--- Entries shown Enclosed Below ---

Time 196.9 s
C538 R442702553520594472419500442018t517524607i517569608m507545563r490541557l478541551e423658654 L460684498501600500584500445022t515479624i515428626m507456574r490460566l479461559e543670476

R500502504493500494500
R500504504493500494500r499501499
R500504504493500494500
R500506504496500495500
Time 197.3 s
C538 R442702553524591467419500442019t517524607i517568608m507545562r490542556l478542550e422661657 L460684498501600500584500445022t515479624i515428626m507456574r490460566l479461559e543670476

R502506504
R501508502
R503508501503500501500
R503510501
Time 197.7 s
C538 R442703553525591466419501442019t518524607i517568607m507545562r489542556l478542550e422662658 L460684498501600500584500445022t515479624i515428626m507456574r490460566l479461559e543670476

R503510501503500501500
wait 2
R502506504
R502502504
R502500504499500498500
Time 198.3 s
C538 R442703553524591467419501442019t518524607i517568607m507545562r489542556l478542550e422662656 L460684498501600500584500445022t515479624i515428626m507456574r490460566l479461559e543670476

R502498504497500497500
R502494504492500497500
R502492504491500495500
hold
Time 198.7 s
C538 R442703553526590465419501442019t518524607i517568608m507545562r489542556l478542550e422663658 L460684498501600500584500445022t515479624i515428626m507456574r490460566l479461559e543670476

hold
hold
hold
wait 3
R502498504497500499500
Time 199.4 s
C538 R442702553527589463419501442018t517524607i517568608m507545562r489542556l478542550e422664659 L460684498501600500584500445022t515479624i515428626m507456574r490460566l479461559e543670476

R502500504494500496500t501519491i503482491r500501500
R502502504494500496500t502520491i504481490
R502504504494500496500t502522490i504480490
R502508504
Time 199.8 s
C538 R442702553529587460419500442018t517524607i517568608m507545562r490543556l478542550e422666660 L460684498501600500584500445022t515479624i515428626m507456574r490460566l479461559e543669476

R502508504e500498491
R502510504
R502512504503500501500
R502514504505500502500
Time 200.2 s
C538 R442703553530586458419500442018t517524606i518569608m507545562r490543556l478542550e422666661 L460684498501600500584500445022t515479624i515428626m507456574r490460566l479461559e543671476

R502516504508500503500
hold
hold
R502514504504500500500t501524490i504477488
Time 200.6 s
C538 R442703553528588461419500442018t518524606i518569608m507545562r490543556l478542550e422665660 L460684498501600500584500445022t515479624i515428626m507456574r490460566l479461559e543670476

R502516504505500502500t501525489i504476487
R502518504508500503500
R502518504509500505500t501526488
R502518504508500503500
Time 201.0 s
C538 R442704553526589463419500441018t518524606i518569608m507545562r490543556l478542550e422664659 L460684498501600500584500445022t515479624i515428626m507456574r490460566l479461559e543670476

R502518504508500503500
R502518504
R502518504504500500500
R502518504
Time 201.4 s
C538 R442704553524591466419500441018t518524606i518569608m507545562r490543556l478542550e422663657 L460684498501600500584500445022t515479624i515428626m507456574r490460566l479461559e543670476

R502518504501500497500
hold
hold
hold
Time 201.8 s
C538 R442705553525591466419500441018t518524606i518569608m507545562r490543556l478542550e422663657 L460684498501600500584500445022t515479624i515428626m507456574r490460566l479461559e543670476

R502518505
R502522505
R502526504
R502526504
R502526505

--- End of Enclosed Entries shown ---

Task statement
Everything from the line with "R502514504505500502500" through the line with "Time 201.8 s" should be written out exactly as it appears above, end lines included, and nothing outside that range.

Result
R502514504505500502500
Time 200.2 s
C538 R442703553530586458419500442018t517524606i518569608m507545562r490543556l478542550e422666661 L460684498501600500584500445022t515479624i515428626m507456574r490460566l479461559e543671476

R502516504508500503500
hold
hold
R502514504504500500500t501524490i504477488
Time 200.6 s
C538 R442703553528588461419500442018t518524606i518569608m507545562r490543556l478542550e422665660 L460684498501600500584500445022t515479624i515428626m507456574r490460566l479461559e543670476

R502516504505500502500t501525489i504476487
R502518504508500503500
R502518504509500505500t501526488
R502518504508500503500
Time 201.0 s
C538 R442704553526589463419500441018t518524606i518569608m507545562r490543556l478542550e422664659 L460684498501600500584500445022t515479624i515428626m507456574r490460566l479461559e543670476

R502518504508500503500
R502518504
R502518504504500500500
R502518504
Time 201.4 s
C538 R442704553524591466419500441018t518524606i518569608m507545562r490543556l478542550e422663657 L460684498501600500584500445022t515479624i515428626m507456574r490460566l479461559e543670476

R502518504501500497500
hold
hold
hold
Time 201.8 s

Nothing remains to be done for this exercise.